Supporters of Donald Trump hit on a new chant at a campaign rally in North Carolina at the weekend.

In 2016, it was “Lock her up! Lock her up!”

In 2020, it’s “Fill that seat! Fill that seat!”

The “seat”, of course, refers to the supreme court vacancy created with the death on Friday of Ruth Bader Ginsburg, the liberal justice whose replacement with a conservative by Trump could remake American life under the law for generations.

For the aggressively informal air of a typical Trump event, a supreme court-themed chant might not seem like an obvious crowd-shaking rallying cry. But Trump’s success at appointing conservative judges is not only a political winner for Trump: it amounts to a true and towering legacy.

“I’m going to be up to 280 judges very soon,” Trump bragged to the journalist Bob Woodward in remarks that Woodward captured on tape and released Sunday. “Nobody’s ever had that. Two hundred and eighty. You know?
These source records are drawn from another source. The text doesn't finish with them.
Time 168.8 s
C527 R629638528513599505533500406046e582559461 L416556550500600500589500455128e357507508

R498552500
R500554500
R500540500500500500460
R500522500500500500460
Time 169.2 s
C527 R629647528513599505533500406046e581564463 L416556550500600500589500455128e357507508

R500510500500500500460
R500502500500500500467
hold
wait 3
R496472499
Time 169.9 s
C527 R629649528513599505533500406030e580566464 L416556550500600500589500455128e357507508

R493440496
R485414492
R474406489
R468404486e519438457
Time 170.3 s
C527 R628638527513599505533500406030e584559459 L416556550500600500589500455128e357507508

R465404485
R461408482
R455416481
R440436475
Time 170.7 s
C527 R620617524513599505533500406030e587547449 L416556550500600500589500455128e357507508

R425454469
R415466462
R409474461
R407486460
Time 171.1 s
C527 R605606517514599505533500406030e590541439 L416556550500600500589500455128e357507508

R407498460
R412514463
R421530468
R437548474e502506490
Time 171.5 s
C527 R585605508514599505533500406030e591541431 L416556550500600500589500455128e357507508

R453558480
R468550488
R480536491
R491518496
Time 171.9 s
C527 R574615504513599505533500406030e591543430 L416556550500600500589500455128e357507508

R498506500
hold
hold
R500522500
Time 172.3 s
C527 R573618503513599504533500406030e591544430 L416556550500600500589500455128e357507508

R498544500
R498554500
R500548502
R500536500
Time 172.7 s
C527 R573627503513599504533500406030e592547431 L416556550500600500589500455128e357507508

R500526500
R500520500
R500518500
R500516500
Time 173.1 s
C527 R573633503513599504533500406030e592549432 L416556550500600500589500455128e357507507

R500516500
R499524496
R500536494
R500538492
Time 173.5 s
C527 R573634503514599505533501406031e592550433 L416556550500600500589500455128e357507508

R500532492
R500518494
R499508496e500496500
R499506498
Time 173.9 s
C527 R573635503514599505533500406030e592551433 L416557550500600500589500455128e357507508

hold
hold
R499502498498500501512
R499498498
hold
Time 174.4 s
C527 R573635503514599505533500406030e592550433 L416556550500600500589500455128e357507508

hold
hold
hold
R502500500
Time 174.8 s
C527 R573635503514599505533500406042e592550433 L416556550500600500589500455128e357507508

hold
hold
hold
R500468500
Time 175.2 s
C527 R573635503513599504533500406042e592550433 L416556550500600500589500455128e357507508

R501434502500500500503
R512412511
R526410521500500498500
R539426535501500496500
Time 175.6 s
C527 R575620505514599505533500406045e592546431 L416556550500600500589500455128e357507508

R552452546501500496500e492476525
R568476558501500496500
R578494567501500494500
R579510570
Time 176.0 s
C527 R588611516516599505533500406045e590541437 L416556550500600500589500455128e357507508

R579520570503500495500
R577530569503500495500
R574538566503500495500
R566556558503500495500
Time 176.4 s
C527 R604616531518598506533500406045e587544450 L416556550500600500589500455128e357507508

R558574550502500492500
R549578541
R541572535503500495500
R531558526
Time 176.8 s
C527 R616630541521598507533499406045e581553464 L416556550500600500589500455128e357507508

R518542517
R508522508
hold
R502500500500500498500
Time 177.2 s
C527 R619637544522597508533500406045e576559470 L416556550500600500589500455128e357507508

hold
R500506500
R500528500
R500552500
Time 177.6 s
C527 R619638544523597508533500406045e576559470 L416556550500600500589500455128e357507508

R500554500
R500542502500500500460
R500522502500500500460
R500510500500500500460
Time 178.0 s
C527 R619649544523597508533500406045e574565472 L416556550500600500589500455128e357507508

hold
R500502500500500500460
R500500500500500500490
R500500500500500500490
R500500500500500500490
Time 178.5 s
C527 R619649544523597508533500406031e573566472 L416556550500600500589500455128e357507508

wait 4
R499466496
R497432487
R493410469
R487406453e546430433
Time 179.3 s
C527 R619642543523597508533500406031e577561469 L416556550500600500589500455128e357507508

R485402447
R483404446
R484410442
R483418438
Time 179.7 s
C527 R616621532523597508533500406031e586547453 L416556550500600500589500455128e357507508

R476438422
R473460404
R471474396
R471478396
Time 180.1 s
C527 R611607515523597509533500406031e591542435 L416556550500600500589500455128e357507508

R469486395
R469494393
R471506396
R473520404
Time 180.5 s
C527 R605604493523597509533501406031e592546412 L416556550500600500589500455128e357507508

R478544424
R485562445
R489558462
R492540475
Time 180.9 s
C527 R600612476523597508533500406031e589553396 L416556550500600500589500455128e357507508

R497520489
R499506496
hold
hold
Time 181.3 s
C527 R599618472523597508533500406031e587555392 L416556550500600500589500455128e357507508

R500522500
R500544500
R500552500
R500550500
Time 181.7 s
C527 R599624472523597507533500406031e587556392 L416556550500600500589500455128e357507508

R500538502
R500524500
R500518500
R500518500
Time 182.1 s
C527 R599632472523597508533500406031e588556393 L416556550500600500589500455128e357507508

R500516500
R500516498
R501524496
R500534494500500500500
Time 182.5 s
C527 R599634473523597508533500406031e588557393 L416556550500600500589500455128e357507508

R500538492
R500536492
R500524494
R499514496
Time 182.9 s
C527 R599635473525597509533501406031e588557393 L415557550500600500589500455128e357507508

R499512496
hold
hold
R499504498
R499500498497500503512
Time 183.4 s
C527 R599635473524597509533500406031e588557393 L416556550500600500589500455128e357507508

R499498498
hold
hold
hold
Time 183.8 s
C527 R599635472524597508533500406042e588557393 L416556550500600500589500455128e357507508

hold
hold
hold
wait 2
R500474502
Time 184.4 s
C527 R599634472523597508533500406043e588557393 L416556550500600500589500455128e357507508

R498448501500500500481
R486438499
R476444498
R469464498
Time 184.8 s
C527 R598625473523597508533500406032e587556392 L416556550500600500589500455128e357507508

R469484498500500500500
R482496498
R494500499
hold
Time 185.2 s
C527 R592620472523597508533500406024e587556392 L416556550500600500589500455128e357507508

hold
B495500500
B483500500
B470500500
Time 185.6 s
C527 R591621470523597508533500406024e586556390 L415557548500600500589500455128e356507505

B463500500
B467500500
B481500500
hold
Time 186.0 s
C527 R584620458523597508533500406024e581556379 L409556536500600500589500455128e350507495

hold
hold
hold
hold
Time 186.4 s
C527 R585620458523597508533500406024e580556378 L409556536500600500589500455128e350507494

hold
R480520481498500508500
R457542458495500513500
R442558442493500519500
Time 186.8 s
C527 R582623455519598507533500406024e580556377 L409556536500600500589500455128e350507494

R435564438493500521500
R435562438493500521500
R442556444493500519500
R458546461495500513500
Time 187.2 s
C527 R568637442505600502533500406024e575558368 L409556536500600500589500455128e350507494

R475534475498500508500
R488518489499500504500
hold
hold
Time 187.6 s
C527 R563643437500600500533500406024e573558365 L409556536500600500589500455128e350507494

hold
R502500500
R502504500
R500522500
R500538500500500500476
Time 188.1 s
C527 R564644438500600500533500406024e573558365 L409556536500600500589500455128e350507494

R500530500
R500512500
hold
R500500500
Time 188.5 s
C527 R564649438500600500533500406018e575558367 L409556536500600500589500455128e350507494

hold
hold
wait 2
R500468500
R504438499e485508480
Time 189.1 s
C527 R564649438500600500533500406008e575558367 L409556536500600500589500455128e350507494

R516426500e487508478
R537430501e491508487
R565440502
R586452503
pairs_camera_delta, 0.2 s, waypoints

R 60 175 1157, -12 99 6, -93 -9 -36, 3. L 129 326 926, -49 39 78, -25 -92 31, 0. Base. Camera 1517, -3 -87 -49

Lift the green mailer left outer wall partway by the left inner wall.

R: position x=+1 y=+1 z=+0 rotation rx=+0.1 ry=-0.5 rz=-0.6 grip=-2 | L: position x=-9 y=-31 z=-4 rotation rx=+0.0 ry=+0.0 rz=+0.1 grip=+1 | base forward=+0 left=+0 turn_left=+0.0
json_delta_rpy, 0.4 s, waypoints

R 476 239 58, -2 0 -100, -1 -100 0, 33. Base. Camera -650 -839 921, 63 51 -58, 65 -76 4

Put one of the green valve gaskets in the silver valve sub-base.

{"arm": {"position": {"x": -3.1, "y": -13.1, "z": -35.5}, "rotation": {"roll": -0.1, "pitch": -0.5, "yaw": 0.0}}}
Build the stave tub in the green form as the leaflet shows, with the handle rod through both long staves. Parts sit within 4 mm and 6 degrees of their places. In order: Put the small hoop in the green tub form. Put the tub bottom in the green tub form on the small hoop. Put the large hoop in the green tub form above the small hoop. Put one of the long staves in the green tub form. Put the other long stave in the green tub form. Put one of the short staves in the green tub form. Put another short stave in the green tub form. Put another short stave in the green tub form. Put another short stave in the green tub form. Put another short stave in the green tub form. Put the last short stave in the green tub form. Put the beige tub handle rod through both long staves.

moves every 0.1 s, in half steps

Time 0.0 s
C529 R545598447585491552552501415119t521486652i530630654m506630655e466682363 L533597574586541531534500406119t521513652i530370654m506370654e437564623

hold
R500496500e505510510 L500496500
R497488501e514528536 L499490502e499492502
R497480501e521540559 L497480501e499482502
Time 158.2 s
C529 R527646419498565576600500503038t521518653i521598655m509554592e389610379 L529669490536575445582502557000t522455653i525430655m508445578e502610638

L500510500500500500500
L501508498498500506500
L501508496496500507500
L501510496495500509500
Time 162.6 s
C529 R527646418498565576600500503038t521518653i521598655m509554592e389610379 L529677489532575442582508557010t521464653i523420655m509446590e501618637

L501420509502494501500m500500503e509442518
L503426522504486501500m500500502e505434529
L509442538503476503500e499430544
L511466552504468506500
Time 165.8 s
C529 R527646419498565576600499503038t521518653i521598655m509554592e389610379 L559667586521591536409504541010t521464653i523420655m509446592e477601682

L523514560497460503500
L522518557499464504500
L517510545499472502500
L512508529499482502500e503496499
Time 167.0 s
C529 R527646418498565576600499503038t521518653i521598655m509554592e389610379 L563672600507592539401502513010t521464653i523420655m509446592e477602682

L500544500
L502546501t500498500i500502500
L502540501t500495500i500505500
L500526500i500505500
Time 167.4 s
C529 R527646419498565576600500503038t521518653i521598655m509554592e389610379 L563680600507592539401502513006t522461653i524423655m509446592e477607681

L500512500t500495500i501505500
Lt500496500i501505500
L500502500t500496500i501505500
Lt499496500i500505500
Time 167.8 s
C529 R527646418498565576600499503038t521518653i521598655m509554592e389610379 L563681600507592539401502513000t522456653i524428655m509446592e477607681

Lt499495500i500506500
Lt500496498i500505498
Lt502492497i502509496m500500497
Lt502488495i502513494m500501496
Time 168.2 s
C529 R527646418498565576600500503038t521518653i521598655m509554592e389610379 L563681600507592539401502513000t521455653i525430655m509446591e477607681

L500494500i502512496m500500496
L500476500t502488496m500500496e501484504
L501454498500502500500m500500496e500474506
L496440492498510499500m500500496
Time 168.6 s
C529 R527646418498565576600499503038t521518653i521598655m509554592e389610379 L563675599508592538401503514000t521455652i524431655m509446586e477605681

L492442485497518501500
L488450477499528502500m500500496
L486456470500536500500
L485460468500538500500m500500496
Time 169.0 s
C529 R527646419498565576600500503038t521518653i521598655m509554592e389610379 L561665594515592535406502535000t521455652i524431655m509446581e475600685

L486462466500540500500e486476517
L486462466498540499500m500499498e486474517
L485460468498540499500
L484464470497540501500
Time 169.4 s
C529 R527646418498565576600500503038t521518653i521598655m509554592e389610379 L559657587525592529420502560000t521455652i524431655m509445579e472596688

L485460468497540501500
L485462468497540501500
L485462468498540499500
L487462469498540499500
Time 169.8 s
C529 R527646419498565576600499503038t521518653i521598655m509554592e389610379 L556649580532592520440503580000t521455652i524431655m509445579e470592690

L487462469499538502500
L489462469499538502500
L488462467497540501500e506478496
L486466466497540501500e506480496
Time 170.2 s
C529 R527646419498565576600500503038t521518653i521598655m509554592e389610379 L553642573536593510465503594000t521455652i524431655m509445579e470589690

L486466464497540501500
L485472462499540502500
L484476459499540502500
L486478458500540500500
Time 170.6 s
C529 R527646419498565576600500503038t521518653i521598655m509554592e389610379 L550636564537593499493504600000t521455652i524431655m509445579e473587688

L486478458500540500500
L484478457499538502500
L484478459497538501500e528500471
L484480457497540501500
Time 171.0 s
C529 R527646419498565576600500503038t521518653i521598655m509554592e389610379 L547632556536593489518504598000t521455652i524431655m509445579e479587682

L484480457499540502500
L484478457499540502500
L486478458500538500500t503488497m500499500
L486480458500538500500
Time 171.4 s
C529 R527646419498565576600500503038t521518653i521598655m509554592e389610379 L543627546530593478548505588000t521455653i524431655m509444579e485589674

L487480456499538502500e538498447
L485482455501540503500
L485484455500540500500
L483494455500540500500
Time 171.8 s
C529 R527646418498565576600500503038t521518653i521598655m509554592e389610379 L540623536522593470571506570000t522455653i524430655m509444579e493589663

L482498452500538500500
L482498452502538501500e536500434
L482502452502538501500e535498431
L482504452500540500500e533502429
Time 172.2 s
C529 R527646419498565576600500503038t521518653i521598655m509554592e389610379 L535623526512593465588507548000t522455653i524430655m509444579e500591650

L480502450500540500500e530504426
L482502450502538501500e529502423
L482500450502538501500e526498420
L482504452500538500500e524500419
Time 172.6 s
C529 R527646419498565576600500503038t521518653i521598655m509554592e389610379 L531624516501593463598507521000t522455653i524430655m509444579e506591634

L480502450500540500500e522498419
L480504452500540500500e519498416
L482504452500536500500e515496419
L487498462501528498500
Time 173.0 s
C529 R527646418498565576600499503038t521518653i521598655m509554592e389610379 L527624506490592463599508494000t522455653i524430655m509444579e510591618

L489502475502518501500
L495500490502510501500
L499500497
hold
Nobody’s ever had that.”

Trump’s number was characteristically inflated: the number of judges he has placed on district- and circuit-court benches and the supreme court totals 214 (out of 865 total); a Ginsburg replacement would make 215.

But Trump was exactly right that “nobody’s ever had that” many appointees to the bench so quickly – meaning that no president has done more to shape the future of American life under the law on issues from discrimination claims to marriage equality to gun control.

Trump is trying to boost Republican turnout in the election by communicating that the fate of the landmark Roe v Wade supreme court ruling protecting abortion rights is on the line, said Nan Aron, president of the progressive Alliance for Justice advocacy group.

“Republicans have long seized on the judiciary as a reliable tool to galvanize their base before an election,” Aron said. “It strikes me at this point it’s a desperate measure on the part of this administration, to appeal to their voters to actually go to the polls.”